Aux termes de l’article 1367 du code civil, la signature nécessaire à la perfection d’un acte juridique identifie son auteur. Elle manifeste son consentement aux obligations qui découlent de cet acte. Quand elle est apposée par un officier public, elle confère l’authenticité à l’acte.
Lorsqu’elle est électronique, elle consiste en l’usage d’un procédé fiable d’identification garantissant son lien avec l’acte auquel elle s’attache.
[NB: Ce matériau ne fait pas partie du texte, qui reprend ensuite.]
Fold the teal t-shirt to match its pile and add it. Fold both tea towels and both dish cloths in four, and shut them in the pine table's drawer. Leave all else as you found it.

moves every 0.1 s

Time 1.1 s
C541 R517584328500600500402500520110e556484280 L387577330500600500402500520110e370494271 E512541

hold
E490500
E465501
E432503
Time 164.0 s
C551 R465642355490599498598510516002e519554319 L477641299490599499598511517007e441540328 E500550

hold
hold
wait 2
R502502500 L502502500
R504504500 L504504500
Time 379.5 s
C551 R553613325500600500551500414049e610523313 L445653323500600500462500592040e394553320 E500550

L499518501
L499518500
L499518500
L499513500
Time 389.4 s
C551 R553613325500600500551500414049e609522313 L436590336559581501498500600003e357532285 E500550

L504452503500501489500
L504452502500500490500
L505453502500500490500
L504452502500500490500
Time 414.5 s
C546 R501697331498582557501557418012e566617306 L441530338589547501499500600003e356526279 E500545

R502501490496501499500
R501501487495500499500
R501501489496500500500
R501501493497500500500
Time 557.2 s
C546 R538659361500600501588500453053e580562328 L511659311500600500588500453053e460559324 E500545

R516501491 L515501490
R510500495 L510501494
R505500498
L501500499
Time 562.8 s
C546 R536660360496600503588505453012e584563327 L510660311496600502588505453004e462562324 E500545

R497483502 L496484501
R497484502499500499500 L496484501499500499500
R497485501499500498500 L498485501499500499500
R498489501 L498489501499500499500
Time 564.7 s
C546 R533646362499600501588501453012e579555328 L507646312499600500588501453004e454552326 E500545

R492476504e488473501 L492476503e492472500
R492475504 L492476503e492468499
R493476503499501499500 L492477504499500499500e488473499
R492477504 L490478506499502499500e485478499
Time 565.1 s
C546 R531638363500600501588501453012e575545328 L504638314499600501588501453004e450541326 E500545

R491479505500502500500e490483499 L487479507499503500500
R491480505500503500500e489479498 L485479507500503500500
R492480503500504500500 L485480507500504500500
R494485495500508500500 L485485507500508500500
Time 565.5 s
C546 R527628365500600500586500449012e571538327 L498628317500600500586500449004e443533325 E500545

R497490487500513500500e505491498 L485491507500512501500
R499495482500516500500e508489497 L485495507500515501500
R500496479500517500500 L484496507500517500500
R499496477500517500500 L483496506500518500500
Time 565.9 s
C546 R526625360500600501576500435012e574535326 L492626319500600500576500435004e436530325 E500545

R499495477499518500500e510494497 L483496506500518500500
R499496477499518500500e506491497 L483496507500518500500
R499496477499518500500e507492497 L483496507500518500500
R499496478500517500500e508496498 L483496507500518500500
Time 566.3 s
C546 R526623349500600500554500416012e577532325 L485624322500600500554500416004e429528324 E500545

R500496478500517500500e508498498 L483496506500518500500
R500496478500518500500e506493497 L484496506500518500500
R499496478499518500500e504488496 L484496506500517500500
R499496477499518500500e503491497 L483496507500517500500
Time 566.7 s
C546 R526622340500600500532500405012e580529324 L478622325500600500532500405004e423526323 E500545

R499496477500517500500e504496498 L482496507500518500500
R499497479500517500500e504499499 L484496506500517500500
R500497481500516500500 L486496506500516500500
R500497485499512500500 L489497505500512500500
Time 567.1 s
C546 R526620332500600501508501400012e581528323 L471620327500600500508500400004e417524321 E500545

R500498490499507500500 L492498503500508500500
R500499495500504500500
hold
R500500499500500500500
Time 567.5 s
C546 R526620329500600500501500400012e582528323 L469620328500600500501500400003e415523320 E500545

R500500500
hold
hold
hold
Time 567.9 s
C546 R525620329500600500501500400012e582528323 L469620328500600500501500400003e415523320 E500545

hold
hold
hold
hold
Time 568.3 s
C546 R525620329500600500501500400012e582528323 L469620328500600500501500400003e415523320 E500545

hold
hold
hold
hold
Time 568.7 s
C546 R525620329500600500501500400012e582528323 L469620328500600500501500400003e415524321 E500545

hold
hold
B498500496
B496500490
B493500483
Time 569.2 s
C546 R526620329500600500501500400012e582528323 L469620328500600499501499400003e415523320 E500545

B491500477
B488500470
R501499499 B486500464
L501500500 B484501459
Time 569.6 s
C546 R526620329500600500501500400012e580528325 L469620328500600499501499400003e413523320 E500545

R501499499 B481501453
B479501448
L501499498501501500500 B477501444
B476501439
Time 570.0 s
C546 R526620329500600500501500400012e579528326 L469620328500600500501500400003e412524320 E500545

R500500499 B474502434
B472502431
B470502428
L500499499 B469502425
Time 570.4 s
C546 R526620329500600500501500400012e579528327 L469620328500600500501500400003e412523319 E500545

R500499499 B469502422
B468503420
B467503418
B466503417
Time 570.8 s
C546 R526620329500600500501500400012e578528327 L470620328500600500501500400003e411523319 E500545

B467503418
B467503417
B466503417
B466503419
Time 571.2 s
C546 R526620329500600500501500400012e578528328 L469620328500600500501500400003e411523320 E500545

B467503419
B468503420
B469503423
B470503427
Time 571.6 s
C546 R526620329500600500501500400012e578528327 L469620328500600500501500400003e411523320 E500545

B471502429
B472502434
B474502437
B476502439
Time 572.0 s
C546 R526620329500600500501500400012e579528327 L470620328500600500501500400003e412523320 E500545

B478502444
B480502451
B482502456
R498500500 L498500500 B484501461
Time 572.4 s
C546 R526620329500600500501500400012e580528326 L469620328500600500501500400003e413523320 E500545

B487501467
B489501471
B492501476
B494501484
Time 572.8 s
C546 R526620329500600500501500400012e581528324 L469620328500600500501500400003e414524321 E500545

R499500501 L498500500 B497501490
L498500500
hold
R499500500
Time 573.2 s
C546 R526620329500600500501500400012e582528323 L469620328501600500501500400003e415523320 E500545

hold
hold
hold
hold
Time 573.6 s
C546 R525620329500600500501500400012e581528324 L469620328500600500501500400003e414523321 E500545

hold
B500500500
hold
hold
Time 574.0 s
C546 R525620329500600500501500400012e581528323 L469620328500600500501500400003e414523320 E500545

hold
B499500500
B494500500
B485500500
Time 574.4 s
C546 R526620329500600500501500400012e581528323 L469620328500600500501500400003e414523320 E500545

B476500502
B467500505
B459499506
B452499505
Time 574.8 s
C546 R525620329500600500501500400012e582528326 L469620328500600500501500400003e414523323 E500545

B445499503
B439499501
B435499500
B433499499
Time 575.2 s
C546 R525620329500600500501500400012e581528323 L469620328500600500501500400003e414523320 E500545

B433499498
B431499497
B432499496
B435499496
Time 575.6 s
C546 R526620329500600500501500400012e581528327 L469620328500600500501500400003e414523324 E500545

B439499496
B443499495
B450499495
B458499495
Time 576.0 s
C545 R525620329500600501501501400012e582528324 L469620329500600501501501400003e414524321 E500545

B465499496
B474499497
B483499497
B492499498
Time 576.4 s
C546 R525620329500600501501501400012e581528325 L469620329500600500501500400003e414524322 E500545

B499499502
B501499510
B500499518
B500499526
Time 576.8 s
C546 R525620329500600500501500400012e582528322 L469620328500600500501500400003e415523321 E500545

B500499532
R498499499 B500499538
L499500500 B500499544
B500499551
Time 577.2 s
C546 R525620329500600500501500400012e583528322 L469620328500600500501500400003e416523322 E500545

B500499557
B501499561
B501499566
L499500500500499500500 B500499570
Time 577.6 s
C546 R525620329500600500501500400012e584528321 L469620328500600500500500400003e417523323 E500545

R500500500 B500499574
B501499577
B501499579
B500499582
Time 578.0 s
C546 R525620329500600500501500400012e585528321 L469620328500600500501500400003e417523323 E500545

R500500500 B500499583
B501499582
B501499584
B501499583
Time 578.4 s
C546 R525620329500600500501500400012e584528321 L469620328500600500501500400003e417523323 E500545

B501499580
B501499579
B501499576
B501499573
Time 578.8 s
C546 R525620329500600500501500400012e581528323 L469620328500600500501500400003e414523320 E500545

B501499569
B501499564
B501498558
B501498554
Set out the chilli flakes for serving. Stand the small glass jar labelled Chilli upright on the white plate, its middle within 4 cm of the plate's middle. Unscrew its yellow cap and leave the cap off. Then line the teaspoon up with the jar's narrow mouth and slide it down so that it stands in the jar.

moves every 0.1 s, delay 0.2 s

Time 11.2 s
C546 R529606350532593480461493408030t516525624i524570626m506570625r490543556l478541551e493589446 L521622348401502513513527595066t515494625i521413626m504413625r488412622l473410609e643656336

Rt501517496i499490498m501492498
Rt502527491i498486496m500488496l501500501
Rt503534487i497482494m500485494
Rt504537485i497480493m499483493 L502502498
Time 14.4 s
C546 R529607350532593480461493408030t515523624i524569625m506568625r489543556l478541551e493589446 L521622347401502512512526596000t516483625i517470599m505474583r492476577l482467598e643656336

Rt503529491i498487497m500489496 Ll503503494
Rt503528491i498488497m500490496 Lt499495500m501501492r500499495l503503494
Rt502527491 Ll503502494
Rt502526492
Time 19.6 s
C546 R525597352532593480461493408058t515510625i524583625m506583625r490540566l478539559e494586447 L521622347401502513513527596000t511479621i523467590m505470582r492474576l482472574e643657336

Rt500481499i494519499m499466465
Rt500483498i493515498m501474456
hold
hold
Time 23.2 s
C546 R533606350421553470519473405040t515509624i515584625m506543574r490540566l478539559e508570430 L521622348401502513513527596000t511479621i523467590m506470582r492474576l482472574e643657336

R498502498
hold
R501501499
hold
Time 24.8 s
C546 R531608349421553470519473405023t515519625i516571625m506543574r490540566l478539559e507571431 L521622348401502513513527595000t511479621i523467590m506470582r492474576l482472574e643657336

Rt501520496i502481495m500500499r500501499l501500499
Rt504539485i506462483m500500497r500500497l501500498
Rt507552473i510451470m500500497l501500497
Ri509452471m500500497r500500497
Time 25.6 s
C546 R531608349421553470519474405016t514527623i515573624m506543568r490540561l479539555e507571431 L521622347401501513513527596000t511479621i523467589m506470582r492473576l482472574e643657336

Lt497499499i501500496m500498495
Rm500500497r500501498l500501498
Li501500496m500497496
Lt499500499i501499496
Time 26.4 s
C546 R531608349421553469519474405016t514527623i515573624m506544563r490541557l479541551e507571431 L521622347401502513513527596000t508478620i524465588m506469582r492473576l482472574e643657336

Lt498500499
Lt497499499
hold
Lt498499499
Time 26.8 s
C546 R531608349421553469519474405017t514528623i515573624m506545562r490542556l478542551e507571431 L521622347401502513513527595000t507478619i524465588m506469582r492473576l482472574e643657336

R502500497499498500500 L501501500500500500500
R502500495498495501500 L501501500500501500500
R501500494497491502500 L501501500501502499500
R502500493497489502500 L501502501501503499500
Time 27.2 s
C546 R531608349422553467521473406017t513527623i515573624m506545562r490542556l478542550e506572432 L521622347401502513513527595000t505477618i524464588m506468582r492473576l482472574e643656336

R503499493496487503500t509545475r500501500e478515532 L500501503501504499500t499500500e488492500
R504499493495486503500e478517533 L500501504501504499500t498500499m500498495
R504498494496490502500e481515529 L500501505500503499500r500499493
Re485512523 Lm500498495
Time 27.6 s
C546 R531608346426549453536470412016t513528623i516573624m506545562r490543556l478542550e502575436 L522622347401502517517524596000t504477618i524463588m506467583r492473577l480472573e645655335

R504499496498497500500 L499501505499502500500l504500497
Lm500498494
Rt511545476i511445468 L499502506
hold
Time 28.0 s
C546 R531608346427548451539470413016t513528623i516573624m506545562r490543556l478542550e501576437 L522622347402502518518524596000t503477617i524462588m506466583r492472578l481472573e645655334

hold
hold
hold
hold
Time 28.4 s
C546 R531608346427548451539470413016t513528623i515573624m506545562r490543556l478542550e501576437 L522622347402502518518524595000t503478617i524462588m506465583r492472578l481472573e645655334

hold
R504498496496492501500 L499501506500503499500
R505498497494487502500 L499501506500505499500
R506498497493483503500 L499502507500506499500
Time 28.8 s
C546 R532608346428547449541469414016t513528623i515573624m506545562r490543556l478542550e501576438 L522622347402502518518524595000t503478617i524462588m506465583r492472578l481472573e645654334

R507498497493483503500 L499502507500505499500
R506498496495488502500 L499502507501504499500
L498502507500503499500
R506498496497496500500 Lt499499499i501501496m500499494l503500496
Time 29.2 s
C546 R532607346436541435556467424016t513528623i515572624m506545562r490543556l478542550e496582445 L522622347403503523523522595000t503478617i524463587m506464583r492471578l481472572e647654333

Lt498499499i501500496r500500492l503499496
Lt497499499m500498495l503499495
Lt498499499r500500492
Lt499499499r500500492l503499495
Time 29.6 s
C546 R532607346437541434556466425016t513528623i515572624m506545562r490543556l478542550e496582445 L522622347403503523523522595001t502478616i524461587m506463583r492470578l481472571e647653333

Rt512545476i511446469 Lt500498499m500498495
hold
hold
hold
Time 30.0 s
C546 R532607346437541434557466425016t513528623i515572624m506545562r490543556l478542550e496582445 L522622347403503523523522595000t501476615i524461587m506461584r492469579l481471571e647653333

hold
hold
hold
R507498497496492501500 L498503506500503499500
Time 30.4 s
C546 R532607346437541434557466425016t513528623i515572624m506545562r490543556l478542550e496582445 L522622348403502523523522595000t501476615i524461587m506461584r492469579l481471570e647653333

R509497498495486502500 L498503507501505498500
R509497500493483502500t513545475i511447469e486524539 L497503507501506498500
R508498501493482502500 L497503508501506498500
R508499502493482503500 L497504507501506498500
La fiabilité de ce procédé est présumée, jusqu’à preuve contraire, lorsque la signature électronique est créée, l’identité du signataire assurée et l’intégralité de l’acte garantie, dans des conditions fixées par décret en Conseil d’État.
En l’espèce, la société Orange bank indique avoir contracté avec M. [F] le 9 décembre 2018. Il en résulte que le décret auquel renvoie l’article 1367 qui trouve à s’appliquer n’est pas le décret n° 2001-272 du 30 mars 2001 dont elle se prévaut, mais le décret n° 2017-1416 du 28 septembre 2017 relatif à la signature électronique, entré en vigueur le 1er octobre 2017.
L’article 1er de ce décret pris pour l’application de l’article 1367 du code civil prévoit que la fiabilité d’un procédé de signature électronique est présumée jusqu’à preuve contraire, lorsque ce procédé met en 'uvre une signature électronique «'qualifiée'».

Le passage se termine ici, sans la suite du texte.